1. Radical collaboration
In pivoting through the pandemic and building future resilience, unprecedented collaborations are sparking up across national borders, across sectors and between seeming opposites. Pioneering modernist social designer and educator Victor Papanek cautioned that there is nothing more dangerous than to concentrate on polishing the top of your own industry, criticising the inward-looking nature of the late modernist design industry. In 1971 he asserted: “the design of any product unrelated to its sociological, psychological, or ecological surroundings is no longer possible or acceptable.”

Collaboration leads to knowledge sharing, more elaborate communication and empathy. It lays grounds for more shared public spaces, shared services and shifting ownership. It enables the industrial revolution paved by circular economy creating about 30,000 new jobs in the EU in the following years.

In the Miltton Futures panel, Volvo’s Head of Sustainability Steinar Danielsen proposed that we create pan-Nordic collaboration on a “very human level,” suggesting a non-hierarchical approach to find strengths, instead of competing to meet climate crisis goals, for example. Incumbent Mayor of Helsinki Jan Vapaavuori reminded us of the relevance and cohesive power of our Nordic values: functional, reliable, predictable, safe, clean.

Detail of What We Share, a full-scale model for cohousing at the Nordic Pavilion

In Venice, the Nordic Pavilion displayed an experimental cohousing project by architects Helen & Hard, supported by a curatorial team from the National Museum of Norway. The aim was to “present a framework for designing and building communities based on participation and sharing.”

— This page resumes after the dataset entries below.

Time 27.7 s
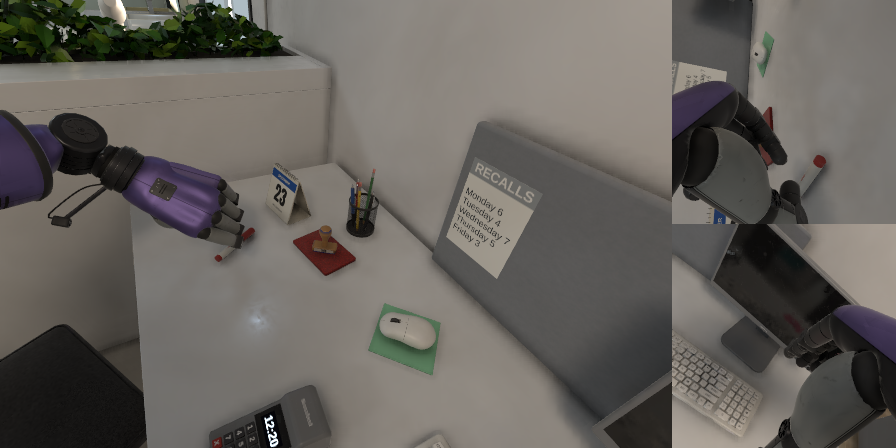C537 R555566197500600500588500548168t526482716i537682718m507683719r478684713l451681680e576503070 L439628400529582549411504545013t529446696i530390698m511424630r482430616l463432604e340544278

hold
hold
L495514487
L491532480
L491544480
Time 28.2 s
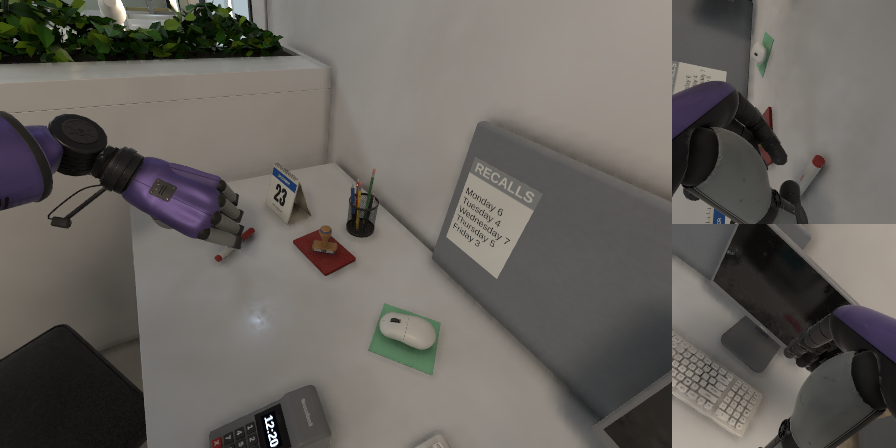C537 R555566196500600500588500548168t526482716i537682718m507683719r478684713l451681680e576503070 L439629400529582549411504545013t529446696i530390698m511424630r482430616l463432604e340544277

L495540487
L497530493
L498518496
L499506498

For me, the potential of this adaptable architecture can be found in everyday spaces and shared facilities, such as the garden, dining area, and craft tools beautifully displayed on a wood-panelled wall – an idea not far from the terraced houses of Alvar Aalto in the 1940s.

2. Rediscovering humanity
During Miltton Futures, Mayor of Stockholm Anna König Jerlmyr pointed out our need for collective experiences. The experience of having been locked up in our homes, glued to clumsy online platforms (while averting the hysteria of social and fake media) has made us sensorially deprived. Out of the pressure cooker, we now get to rediscover what it means to be human— profoundly social, spatially 3D, equipped with five senses.

Japan’s pavilion – titled “Co-ownership of Action: Trajectories of Elements” – welcomed visitors with a captivating, deep and musky, but refreshingly humid scent of hinoki and cedar wood which accompanied you through the elements of a dismantled wooden Japanese house. Curated by Kozo Kadowaki, it displayed ways to reuse materials and transform modern artefacts.

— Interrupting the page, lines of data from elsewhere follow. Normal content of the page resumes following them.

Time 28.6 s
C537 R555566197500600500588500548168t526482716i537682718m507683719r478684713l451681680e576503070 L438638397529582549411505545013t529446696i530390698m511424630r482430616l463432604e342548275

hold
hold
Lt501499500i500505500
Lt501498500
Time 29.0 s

On the other hand, Austria’s pavilion Platform Austria – a balancing act between digital and physical worlds – highlighted social and economic issues of “platform urbanism” or the “platformisation of our lives,” our increasingly more digitally built environments. These online piazzas are no longer government-led public spaces for serendipitous encounters. Instead, they are fragmented “island-like platforms” built by big tech that increase addiction and exclusion.

A big bright slogan wall says: “Access is the new capital.”

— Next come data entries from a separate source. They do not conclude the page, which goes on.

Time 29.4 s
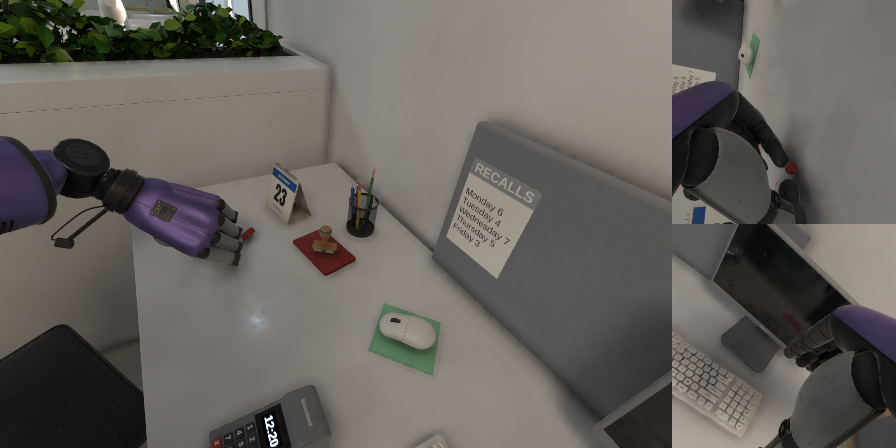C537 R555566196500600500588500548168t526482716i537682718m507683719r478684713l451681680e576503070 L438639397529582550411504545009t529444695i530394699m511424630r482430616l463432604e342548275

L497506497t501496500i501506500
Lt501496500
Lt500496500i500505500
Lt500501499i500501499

It also asks: “Will they (platforms) assume a higher status than cities, and how will these two organisational models relate to one another?”

A few days before the press opening, Venice was calm and empty

Empty Venice was an absurd experience; a silent make-believe film set – except for the quotidian soundscape of ciaos in chorus – the locals holding it together.

In the following week back at the office, I remembered our own habit of – no matter how many times a day you come across colleagues – voicing out cheery choruses of hellos at our Tori.


Ellaveera Björk is an Art Director who seeks to inspire the unlikeliest segments of society by drawing attention to opportunities in design and cultural engagement. It was only thirty years ago when graphic design became a substantial part of the music and fashion industries, making them a larger part of visual culture. It is in this crossroads where a company’s vision and strategy can come alive to build a holistic living brand. Ellaveera’s latest work includes Finnish Design Shop’s sustainability communications, Rambol’s Sustainable Cities report and Madonna restaurant.